Читаем Отверженные (Перевод под редакцией А. К. Виноградова ) полностью

Военное судно состоит в то же время из самых тяжелых и самых легких элементов, потому что оно имеет дело с тремя формами вещества: с твердым, жидким и воздушным, и должно одновременно бороться с ними. У корабля одиннадцать когтей, которыми он зацеплял за камни на дне морском, у него больше крыльев и усиков, нежели у насекомого, чтобы удерживать воздух. Его дыхание вылетает из ста двадцати пушек, как из громадных горнов; он гордо отвечает громам. Океан силится сбить его с пути среди страшного однообразия его волн, но у корабля есть своя душа, свой компас, который руководит им и всегда указывает на север. В темные ночи его огни заменяют звезды. Против ветра у него есть канаты и паруса, против воды — дерево, против скал — железо, медь, свинец, против тьмы — свет, против пространства — магнитная игла.

Чтобы составить себе представление о гигантских пропорциях, которые в целом образуют военное судно, — стоит только войти в один из крытых шестиэтажных стапелей в портах Бреста или Тулона. Строящиеся там суда, так сказать, под колпаком. Вот это колоссальное бревно — рея; вот эта толстая деревянная колонна, распростертая на земле и которой конца не видно, — это большая мачта. Если измерить ее от основания в трюме и до вершины, в ней длины 60 сажен, а толщина ее в диаметре у основания — три фута. Большая английская мачта возвышается на двести семнадцать футов над уровнем воды. Наши отцы употребляли во флоте канаты, в наше время употребляют цепи. Груда цепей с одного стопушечного судна имеет четыре фута высоты, двадцать футов ширины. А чтобы построить это судно, — сколько надо дерева? Три тысячи кубических метров. Это целый плавучий лес.

А между тем надо заметить, здесь говорится о военных судах прежнего времени, сорок лет тому назад, о простом парусном судне; пар был тогда еще в состоянии младенчества, и с тех пор прибавил новые чудеса к тому диву, которое называется военным судном.

Не говоря о новых чудесах, старый корабль Христофора Колумба и Рюйтера* — одно из величайших творений человека. Он неистощим в силе, он захватывает ветер в свои паруса, он точен среди необъятного пространства волн, он плавает и царствует.

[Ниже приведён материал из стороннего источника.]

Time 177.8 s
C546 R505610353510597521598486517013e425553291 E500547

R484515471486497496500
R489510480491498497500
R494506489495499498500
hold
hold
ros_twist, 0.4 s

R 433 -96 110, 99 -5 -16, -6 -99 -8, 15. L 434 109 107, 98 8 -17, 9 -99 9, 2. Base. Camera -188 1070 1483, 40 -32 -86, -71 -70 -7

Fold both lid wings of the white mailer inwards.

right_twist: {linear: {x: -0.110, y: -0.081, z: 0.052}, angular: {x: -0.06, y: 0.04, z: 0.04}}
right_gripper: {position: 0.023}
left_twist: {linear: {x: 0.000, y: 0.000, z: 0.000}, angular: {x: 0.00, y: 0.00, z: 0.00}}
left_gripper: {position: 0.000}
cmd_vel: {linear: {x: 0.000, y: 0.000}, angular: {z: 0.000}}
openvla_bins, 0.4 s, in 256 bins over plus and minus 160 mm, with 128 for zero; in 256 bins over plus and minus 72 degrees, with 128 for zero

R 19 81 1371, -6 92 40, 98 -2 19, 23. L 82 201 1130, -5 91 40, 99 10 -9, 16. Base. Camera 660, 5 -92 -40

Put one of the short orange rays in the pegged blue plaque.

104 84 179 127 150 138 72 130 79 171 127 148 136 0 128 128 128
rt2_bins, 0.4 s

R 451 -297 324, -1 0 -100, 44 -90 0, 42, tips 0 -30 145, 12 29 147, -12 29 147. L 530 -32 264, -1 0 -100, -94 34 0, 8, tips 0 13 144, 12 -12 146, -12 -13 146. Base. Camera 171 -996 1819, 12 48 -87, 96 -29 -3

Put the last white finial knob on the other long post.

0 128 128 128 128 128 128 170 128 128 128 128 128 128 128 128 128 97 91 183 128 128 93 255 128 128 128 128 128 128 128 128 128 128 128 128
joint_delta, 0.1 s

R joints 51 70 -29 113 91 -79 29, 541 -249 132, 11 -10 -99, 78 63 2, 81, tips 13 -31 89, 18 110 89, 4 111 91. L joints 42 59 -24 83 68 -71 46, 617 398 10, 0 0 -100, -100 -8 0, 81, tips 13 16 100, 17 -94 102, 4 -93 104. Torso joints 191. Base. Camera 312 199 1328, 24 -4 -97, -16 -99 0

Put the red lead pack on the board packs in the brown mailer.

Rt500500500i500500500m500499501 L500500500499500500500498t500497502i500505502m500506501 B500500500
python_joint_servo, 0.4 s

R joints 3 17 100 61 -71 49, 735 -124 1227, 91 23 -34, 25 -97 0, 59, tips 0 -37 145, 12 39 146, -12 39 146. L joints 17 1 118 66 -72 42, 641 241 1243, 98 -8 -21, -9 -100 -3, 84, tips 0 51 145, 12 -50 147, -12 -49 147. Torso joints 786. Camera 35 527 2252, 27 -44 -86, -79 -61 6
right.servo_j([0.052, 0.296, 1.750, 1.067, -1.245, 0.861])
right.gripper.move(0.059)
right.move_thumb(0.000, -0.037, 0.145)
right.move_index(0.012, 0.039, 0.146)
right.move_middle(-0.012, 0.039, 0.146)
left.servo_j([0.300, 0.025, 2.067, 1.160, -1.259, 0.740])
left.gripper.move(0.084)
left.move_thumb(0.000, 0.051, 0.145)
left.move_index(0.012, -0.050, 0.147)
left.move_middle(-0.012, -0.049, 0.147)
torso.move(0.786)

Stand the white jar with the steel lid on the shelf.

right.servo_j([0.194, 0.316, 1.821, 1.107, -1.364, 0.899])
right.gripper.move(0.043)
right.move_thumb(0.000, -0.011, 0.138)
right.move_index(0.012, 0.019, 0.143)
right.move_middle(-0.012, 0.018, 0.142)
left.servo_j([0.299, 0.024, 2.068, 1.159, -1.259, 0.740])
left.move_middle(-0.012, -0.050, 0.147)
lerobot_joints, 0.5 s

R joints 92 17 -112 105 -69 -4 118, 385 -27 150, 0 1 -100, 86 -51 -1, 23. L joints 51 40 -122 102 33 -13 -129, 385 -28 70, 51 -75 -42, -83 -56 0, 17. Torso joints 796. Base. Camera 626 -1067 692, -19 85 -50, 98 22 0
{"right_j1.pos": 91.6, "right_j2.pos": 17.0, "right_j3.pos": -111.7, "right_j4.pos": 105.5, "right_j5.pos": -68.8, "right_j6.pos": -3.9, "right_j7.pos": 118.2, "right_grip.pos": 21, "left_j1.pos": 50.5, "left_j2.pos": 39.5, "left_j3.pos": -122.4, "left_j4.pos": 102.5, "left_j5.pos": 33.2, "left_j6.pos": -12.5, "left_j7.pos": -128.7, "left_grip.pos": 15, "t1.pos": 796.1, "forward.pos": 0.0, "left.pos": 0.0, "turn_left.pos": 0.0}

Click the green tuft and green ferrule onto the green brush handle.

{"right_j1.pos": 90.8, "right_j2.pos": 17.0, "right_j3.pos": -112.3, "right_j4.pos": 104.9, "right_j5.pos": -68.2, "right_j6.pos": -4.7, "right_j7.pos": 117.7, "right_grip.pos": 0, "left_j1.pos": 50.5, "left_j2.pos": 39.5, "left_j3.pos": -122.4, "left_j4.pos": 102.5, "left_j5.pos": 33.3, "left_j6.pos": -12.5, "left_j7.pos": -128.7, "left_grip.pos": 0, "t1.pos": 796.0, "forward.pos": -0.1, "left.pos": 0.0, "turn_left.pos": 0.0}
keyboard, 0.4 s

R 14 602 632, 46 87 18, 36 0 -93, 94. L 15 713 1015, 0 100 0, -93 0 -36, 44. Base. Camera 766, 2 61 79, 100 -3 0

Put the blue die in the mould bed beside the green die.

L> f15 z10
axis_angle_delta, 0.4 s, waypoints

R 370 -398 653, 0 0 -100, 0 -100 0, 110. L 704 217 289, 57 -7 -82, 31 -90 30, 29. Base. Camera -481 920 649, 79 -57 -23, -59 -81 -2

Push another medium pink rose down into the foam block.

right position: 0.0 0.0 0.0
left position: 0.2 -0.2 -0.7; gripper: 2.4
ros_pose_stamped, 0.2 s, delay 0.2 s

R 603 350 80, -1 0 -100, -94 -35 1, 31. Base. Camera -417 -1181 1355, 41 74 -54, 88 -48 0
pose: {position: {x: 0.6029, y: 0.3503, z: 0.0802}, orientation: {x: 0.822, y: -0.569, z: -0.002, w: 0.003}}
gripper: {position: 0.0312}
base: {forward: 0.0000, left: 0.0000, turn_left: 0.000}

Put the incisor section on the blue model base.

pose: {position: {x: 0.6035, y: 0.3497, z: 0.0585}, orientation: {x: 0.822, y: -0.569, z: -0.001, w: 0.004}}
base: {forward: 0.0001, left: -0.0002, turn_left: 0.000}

Однако наступает час, когда шквал разбивает как соломинку эту рею в шестьдесят футов длиной, когда буря гнет как тростник ту мачту в четыреста футов высоты, когда этот тяжелый якорь пляшет в волнах, как удочка рыбака, когда эти чудовищные пушки издают жалобный, бесполезный рев, уносимый ветром в пространство, среди мрака ночи, когда все это могущество, все это величие поглощаются высшим могуществом, высшим величием.

Вот почему толпа любопытных, сама не объясняя себе причины, теснится во всех портах вокруг этих чудесных орудий войны и навигации.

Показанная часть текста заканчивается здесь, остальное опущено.